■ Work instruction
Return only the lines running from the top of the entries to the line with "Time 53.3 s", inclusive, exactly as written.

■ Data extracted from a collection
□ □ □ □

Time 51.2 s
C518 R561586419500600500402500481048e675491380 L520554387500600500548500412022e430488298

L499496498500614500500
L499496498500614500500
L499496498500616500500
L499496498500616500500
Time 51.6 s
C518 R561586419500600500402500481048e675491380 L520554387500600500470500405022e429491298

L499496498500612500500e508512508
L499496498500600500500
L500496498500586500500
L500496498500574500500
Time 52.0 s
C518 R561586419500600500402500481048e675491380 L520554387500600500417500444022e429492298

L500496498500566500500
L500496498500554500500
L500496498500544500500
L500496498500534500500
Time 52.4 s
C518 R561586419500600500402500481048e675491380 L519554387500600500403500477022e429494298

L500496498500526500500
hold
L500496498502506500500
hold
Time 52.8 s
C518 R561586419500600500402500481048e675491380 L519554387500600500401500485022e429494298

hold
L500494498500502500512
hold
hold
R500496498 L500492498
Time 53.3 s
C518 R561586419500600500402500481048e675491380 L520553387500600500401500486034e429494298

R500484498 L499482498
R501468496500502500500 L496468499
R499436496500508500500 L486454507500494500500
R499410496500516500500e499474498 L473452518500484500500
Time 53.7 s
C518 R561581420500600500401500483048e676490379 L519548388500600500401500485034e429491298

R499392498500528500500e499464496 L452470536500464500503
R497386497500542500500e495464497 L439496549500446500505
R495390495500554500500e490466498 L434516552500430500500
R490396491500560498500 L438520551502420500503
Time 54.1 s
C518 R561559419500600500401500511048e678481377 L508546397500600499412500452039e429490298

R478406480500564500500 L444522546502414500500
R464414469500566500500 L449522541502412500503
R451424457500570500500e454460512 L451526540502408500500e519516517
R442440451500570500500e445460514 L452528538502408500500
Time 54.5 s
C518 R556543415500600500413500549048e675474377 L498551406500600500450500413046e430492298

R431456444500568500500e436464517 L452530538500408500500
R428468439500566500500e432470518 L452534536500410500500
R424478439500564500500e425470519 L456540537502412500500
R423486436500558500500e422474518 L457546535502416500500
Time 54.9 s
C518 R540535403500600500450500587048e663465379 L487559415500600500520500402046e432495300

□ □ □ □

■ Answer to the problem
Time 51.2 s
C518 R561586419500600500402500481048e675491380 L520554387500600500548500412022e430488298

L499496498500614500500
L499496498500614500500
L499496498500616500500
L499496498500616500500
Time 51.6 s
C518 R561586419500600500402500481048e675491380 L520554387500600500470500405022e429491298

L499496498500612500500e508512508
L499496498500600500500
L500496498500586500500
L500496498500574500500
Time 52.0 s
C518 R561586419500600500402500481048e675491380 L520554387500600500417500444022e429492298

L500496498500566500500
L500496498500554500500
L500496498500544500500
L500496498500534500500
Time 52.4 s
C518 R561586419500600500402500481048e675491380 L519554387500600500403500477022e429494298

L500496498500526500500
hold
L500496498502506500500
hold
Time 52.8 s
C518 R561586419500600500402500481048e675491380 L519554387500600500401500485022e429494298

hold
L500494498500502500512
hold
hold
R500496498 L500492498
Time 53.3 s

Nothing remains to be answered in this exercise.